Она была горда собой, считая, что высказалась очень разумно. Он должен понять, что она больше не будет марионеткой в его руках! Однако девушка совершенно не ожидала такой реакции - одним быстрым движением схватив ее и приблизив лицо почти вплотную, он произнес угрожающе:
- Не пытайтесь меня соблазнить - у меня большой арсенал средств борьбы. Знаю я вас - снаружи лед, внутри пламень, - руки его сжались сильнее, он перешел на шепот. - Хотите потягаться со мной?
Она тщетно старалась вырваться из его рук.

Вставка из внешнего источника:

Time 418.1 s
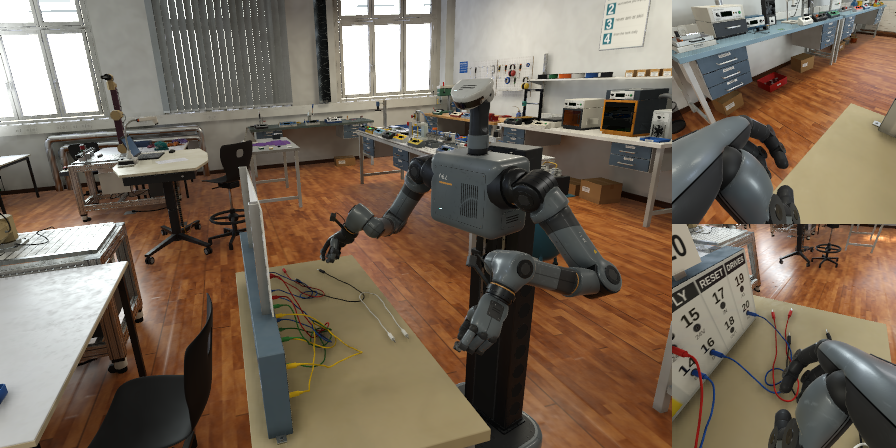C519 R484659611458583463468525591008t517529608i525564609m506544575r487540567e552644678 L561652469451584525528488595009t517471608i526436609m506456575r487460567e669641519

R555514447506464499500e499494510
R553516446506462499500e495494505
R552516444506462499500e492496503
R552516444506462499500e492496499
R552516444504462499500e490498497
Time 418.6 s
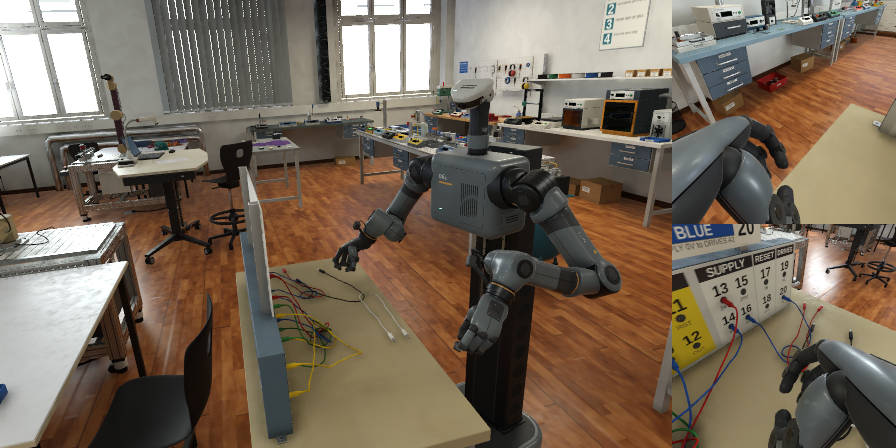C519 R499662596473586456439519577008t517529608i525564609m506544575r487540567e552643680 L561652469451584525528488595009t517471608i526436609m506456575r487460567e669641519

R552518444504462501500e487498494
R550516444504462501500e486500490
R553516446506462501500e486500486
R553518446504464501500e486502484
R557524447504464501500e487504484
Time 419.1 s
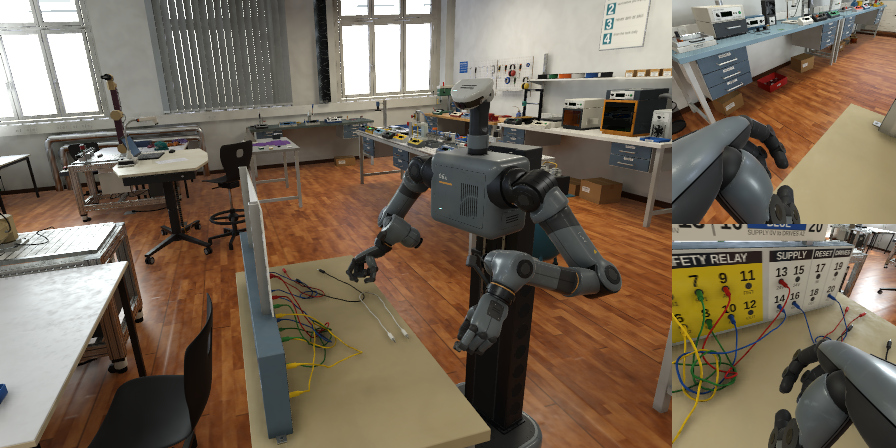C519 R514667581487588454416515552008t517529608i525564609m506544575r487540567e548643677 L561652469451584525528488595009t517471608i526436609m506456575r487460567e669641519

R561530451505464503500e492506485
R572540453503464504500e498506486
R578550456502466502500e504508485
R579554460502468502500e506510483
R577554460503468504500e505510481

- Пожалуйста, - взмолилась она, - пожалуйста… отпустите меня.
- Не отпущу.
Их губы встретились - огонь охватил ее, тело обмякло, и у нее возникло страстное желание прильнуть к нему, вверить всю себя. Но тут она опомнилась, почувствовала почти ужас. Так вот он какой, ее сказочный принц!
Тщетно стараясь вырваться из его сильных рук, девушка беспомощно отворачивала лицо. Он, кажется, был уверен, что ее сопротивление не более чем кокетство. Алекс внимательно посмотрел на нее и вдруг понял, что ошибается. Девушки, шляющиеся по парижским улицам и цепляющиеся к незнакомцам, обычно знают, на что идут; но здесь перед ним совсем иной случай. Какая-то ее беспомощность, явное отсутствие игры пробудили в нем жалость. Да, обычно он берет то, что хочется, не задумываясь о чувствах партнера. Но сейчас он был растроган.
- Господи, да вы совсем еще ребенок! - произнес он почти с нежностью. - Не хватало мне еще прослыть совратителем.